Removing wubi will delete that folder too –  Tachyons Nov 15 '12 at 13:55
    
@Tachyons yes i know and how can i say it ? –  user84277 Nov 15 '12 at 13:59

As far as I can tell, yes, it will only install on the D drive, and affect only the 30gb you allocated to it. Likewise, when uninstalled, I think that it should remove the virtual disk that Wubi installs to.

If you ever want to increase the amount of space allocated to Wubi (taken from this post):

How do I resize the virtual disks?

You can use the following script to move /home to a dedicated virtual disk.

Download wubi-add-virtual-disk, open a terminal and run:

sudo sh wubi-add-virtual-disk /home 15000

Where the first argument is the directory to move to a new dedicated disk, and the second argument is the size in MB.

You should now reboot. If you are happy with the result, you can now remove /home.backup.
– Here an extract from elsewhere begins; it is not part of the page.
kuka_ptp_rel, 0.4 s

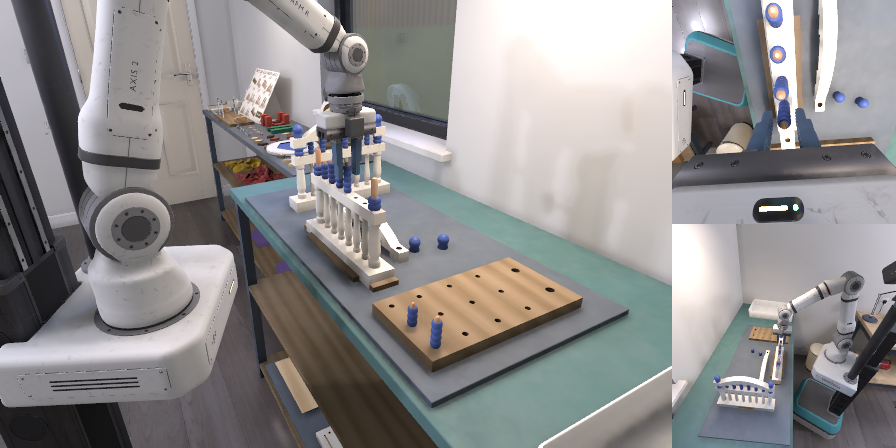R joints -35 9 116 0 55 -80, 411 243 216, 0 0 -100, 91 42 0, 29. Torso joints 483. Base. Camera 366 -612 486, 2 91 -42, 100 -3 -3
To undo the changes remove /home, copy rename /home.backup to /home and remove the /home line in /etc/fstab.

Note that contrary to previous information, this script is not suitable for moving /usr - experienced users may be able to do this manually, at own risk, following a process similar to that outlined in the file. (Do not rename /usr until the very last moment, as rsync is installed there.)


I haven't ever used Wubi, I've just done some reading up on it, so take my answer with a grain of salt.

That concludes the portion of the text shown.